Targeted Muscles: Arms, chest, and shoulders
 
Tip: As you progress, the goal is to reach higher.
This exercise increases the flexibility of your arms, chest, and shoulders, and will help you reach items on the upper shelves of your closet or kitchen cabinet.
  1. Stand facing a wall slightly farther than arm's length from the wall, feet shoulder-width apart.
  2. Lean your body forward and put your palms flat against the wall at shoulder height and shoulder-width apart.
  3. Keeping your back straight, slowly walk your hands up the wall until your arms are above your head.
  4. Hold your arms overhead for about 10-30 seconds.
  5. Slowly walk your hands back down.
  6. Repeat at least 3-5 times.

Safety

  • Avoid “locking” your joints.
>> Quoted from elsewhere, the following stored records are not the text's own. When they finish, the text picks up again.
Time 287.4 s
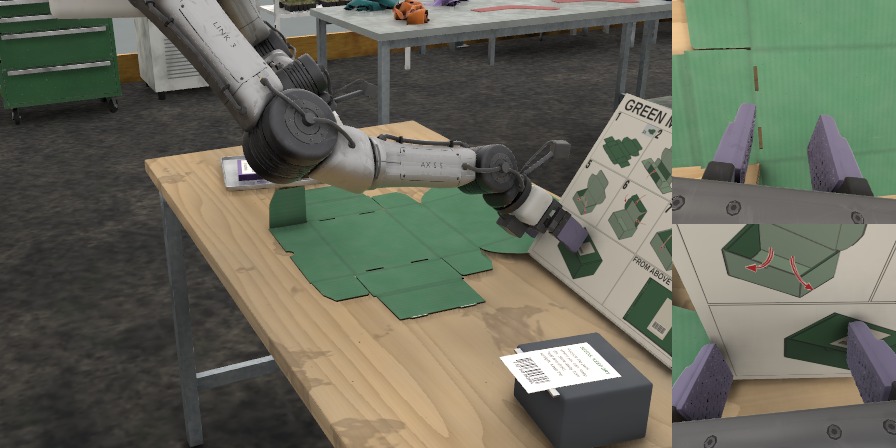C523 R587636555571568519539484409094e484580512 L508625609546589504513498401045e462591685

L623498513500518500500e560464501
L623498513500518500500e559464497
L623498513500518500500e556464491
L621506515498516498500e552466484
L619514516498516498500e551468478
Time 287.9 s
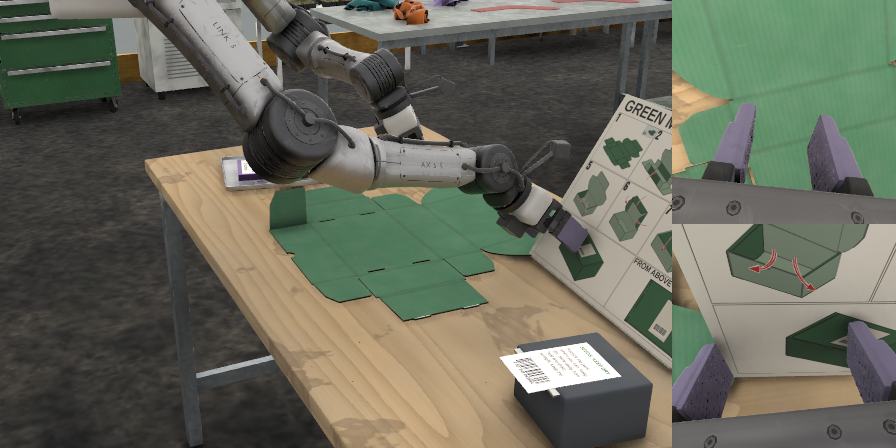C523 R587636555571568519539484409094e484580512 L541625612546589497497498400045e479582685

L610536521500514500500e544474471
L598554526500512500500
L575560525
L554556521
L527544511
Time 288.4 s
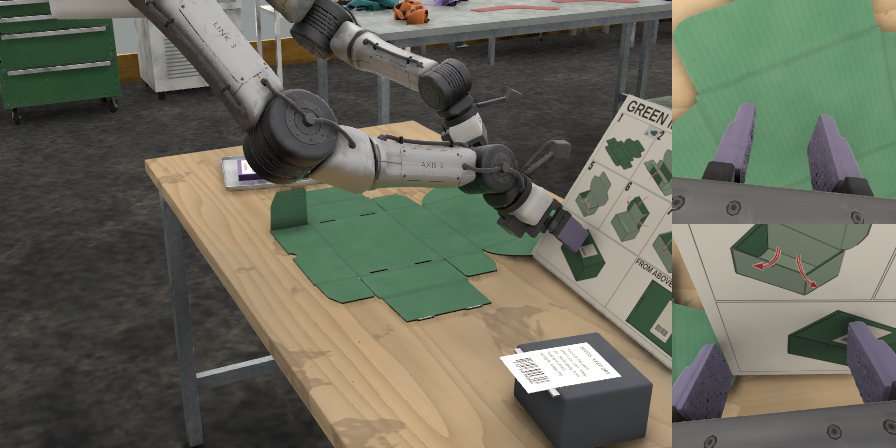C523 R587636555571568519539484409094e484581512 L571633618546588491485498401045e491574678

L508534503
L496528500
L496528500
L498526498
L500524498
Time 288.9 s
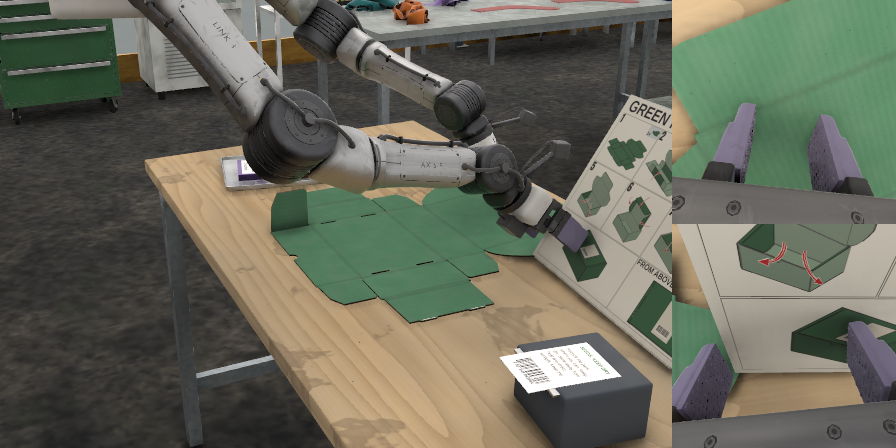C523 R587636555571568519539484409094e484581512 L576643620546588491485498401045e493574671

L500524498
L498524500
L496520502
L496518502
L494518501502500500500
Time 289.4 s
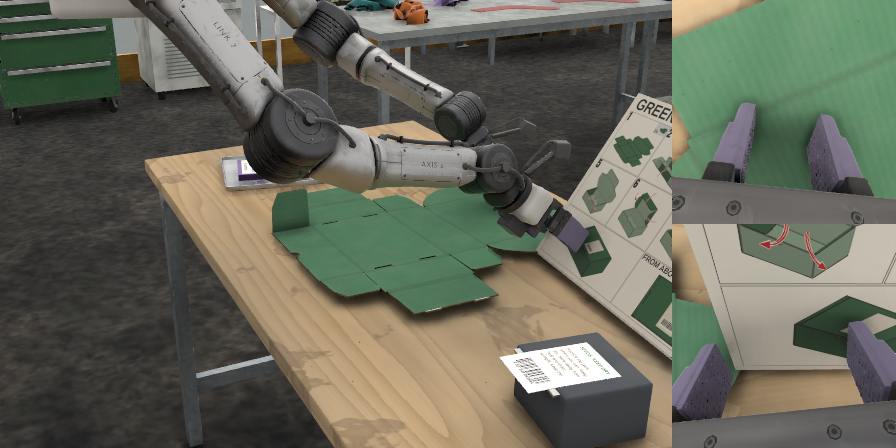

Straighten your arms and legs when you stretch them, but don’t hold them tightly in a straight position. Always keep them slightly bent while stretching.
  • Always stretch with a smooth, steady movement. Don’t jerk or bounce into the stretch; it may cause injury.
  • A mild pulling feeling while you are stretching is normal. If you feel sharp or stabbing pain or joint pain, you’re stretching too far. Reduce the stretch so it doesn’t hurt.
  • Always remember to breathe normally while holding a stretch.
  • Always warm up before stretching exercises. Stretching your muscles before they are warmed up can result in injury. If you are doing only stretching exercises, warm up with a few minutes of easy walking first. If you are doing endurance or strength exercises, stretch after, not before.
  • If you’ve had hip or back surgery, talk with your doctor before doing lower-back flexibility exercises.